Mencionó que otra propuesta irrazonable del Plan es que el gobierno de Puerto Rico tendría que financiar sus gastos de atención médica en su totalidad, sin recuperar los fondos federales (Affordable Care Act) que están a punto de expirar en 2019. El Plan supone la pérdida de dicha financiación total de 16,100 millones de dólares en el período de 10 años.

El plan proyecta una diferencia total de financiamiento en los próximos 10 años de 58,700 millones de dólares, de los cuales el servicio de la deuda representa 35,000 millones de dólares, y el exceso de gastos sobre ingresos representa 23,700 millones de dólares. “Este no es un punto de partida viable para un plan fiscal responsable”, dijo Irizarry.
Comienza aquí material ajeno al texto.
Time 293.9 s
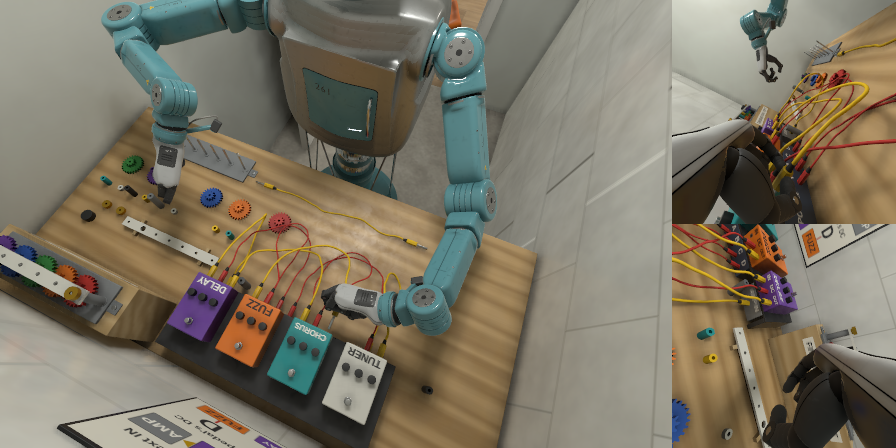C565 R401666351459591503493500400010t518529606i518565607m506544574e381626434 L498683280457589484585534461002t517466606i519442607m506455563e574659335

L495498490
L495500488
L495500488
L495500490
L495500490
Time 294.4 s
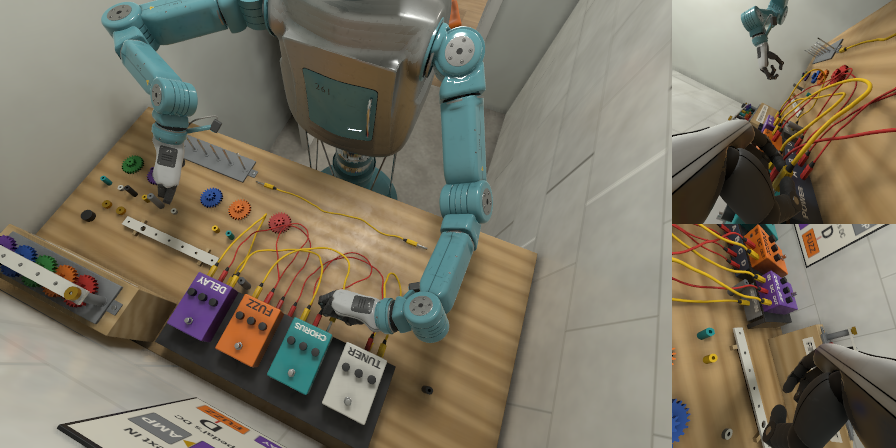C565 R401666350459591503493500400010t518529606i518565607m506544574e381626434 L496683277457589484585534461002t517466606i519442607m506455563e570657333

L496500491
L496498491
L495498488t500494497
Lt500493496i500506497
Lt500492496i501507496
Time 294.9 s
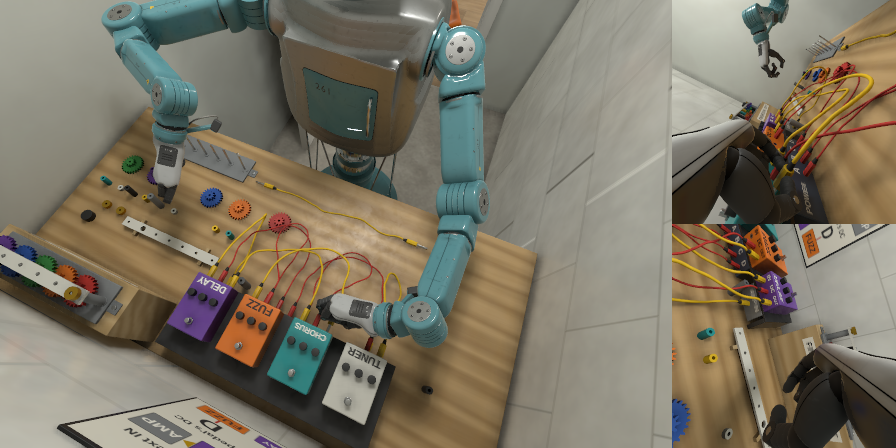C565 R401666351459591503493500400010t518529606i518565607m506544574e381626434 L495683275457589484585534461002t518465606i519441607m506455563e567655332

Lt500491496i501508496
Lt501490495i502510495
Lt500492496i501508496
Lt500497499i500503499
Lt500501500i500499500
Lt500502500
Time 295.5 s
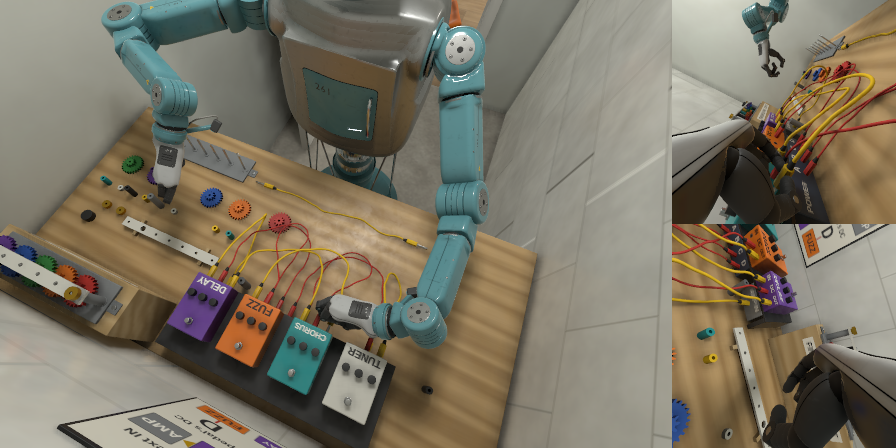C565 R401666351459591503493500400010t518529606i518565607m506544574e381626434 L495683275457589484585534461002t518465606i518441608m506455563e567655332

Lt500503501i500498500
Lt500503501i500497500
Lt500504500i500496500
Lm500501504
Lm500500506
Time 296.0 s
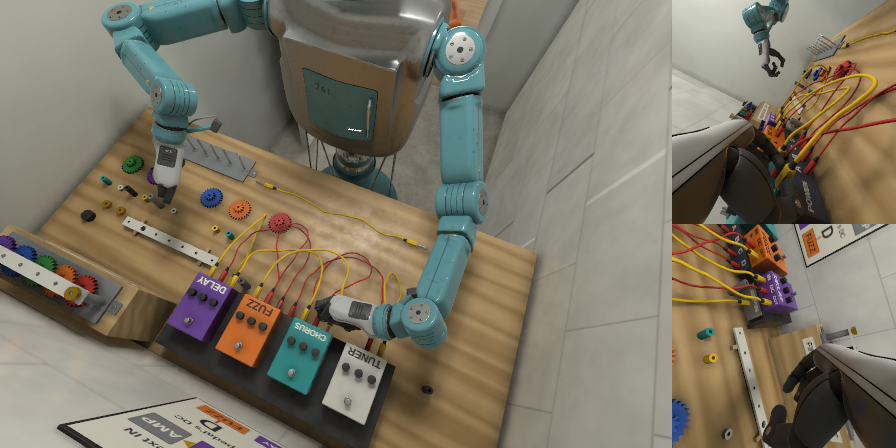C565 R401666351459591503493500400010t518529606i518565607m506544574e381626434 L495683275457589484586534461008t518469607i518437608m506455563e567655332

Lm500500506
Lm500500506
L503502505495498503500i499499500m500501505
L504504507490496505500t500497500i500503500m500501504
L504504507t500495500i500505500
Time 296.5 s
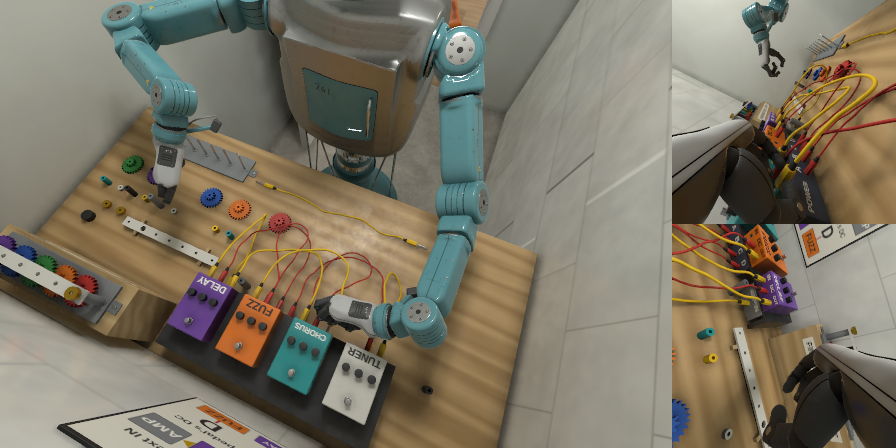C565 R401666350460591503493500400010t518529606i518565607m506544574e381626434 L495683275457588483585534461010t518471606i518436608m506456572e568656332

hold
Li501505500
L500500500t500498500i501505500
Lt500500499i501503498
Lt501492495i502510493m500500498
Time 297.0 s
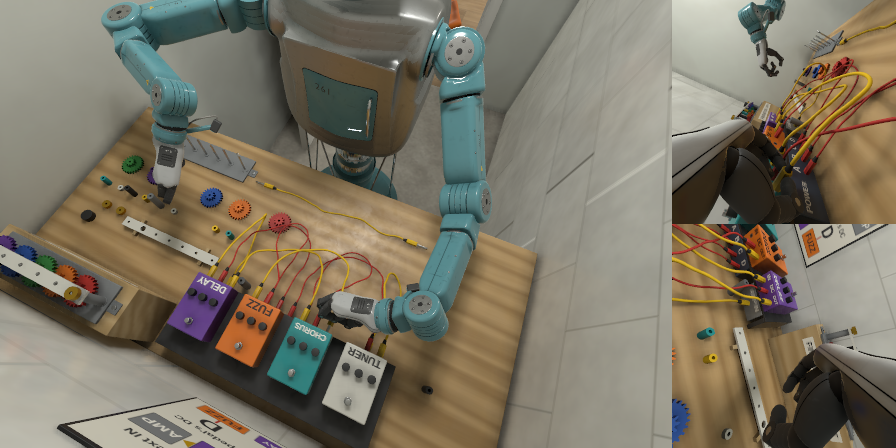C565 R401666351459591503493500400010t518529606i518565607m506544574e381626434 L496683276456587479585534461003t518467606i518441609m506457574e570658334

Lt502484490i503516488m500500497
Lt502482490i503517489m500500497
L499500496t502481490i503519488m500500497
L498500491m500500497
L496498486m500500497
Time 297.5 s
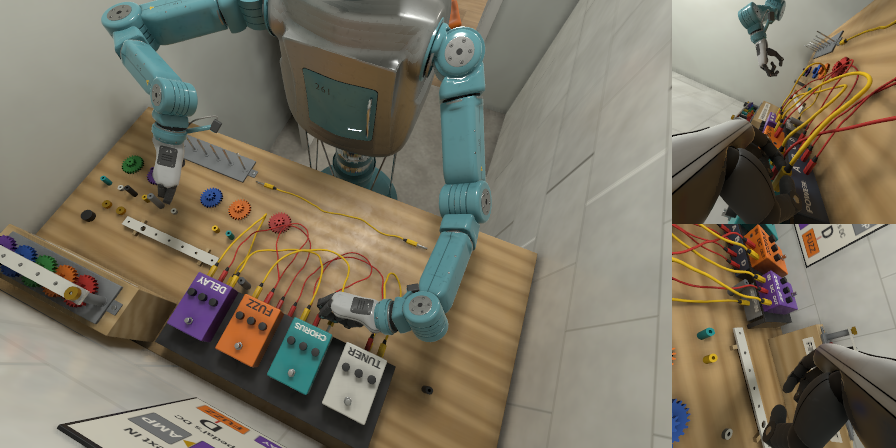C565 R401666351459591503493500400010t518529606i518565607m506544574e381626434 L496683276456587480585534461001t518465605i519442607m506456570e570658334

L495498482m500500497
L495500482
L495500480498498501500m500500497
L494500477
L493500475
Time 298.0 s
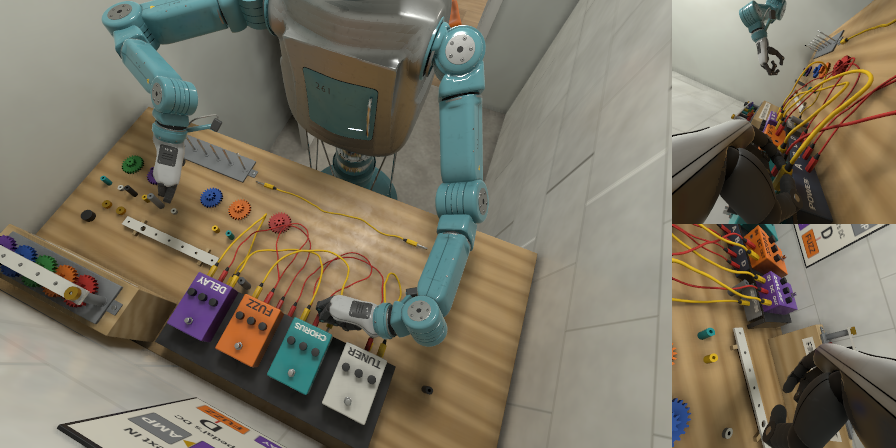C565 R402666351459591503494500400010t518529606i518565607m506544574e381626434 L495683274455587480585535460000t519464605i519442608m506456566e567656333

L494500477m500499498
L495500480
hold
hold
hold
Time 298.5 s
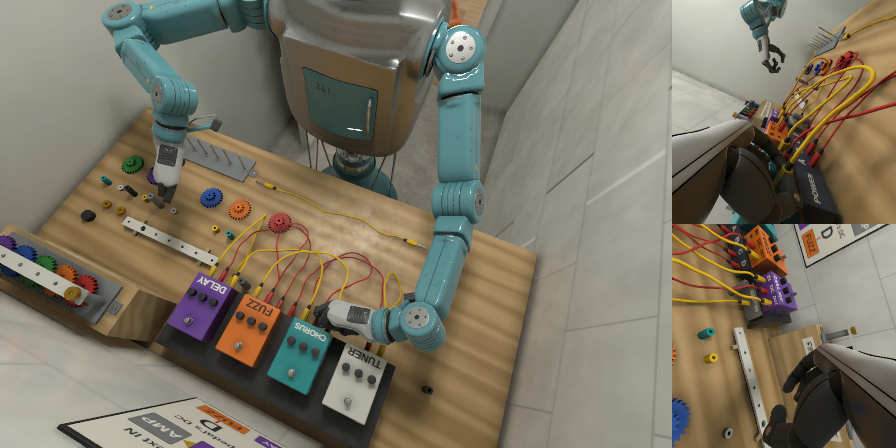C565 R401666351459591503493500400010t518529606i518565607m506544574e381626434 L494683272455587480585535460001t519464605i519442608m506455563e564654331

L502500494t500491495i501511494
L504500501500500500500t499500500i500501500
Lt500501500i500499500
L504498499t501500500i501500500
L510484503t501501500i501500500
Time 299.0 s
También acotó que el plan propuesto asigna 11,000 millones de dólares para financiar los sistemas de retiro en los próximos 10 años, al tiempo que no ofrece ningún pago del servicio de la deuda. También hay “Asignaciones Especiales” a los sistemas de jubilación por un total de 5,200 millones de dólares en el mismo período. Además, con el fin de “proteger a los interesados vulnerables” el Plan asigna 1,200 millones de dólares adicionales a la reforma de los sistemas de pensiones, asignando así un total de 17,400 millones de dólares a ese elemento, de nuevo al tiempo que propone que pagar ningún servicio de la deuda. El pago real de las prestaciones de jubilación se puede cubrir con un poco más de la mitad de la cantidad propuesta.
“Todo esto demuestra que el plan es deficiente en su enfoque y que el manejo responsable de los pagos de la deuda es posible”, concluyó Irizarry.